After fourteen years in the military, I transitioned back to civilian life shortly after returning from deployment in Afghanistan. Experiences in the military solidified my leadership and teamwork skills necessary for managing critical patients in an often unpredictable emergency department. The hospital where I now work is currently upgrading to a trauma center where I share my military experiences through trauma protocols, such as managing stab and gunshot wounds, burns, and traumatic brain injuries. My Air Force training and experience in low-resource settings has also led to the establishment of medical clinics, education programs, and clean water access in remote villages throughout Guatemala, the Dominican Republic, Honduras, and Nicaragua during yearly volunteer trips. As I progressed throughout my career and transitioned into an administrative role in improving the current medical system, I began to realize that health care delivery on an institutional level is more of a business conversation in the context of health care.
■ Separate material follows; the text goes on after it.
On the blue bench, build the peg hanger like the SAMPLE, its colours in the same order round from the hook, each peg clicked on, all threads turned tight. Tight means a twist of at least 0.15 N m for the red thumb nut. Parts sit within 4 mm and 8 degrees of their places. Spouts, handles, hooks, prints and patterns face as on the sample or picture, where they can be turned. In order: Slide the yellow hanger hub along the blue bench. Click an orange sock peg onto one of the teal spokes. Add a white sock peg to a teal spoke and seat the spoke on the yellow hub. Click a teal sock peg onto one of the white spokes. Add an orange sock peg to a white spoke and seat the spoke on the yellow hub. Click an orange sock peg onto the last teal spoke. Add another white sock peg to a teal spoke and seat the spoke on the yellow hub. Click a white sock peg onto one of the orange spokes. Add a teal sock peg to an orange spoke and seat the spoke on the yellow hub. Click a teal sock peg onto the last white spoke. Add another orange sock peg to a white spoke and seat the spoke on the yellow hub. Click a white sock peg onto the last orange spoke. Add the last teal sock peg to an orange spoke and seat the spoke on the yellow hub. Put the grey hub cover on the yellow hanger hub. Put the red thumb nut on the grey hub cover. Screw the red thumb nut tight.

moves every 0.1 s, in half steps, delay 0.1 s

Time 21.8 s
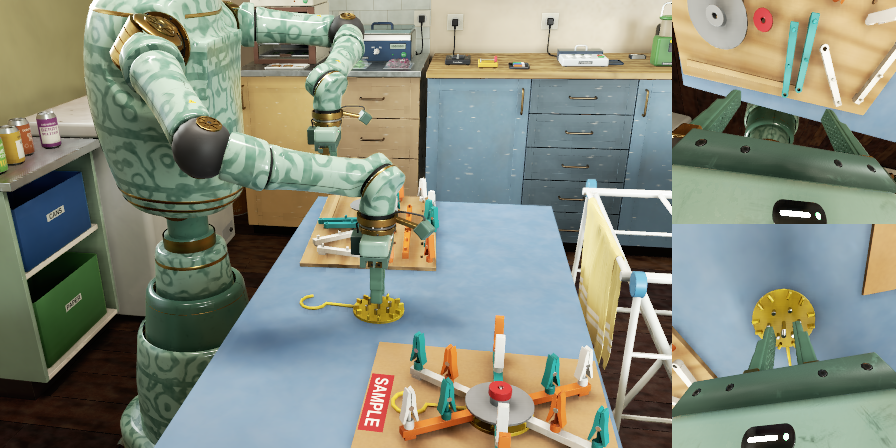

In order to effectively communicate logistics, value chain management, operation planning, strategy, and finance, an MBA education would be necessary to quickly enhance my knowledge and skillset. The NYU Stern School of Business became a clear choice due to the quality of professors, ability to focus or broaden my perspective beyond a hospital setting, and recognition of Stern as being in the forefront of business education. In addition, the Washington, D.C. Executive MBA class schedule of one Friday, Saturday, and Sunday a month allows me to continue full-time clinical duties as an ER physician while providing the flexibility to contribute in administrative duties and impact patient care on a larger scale.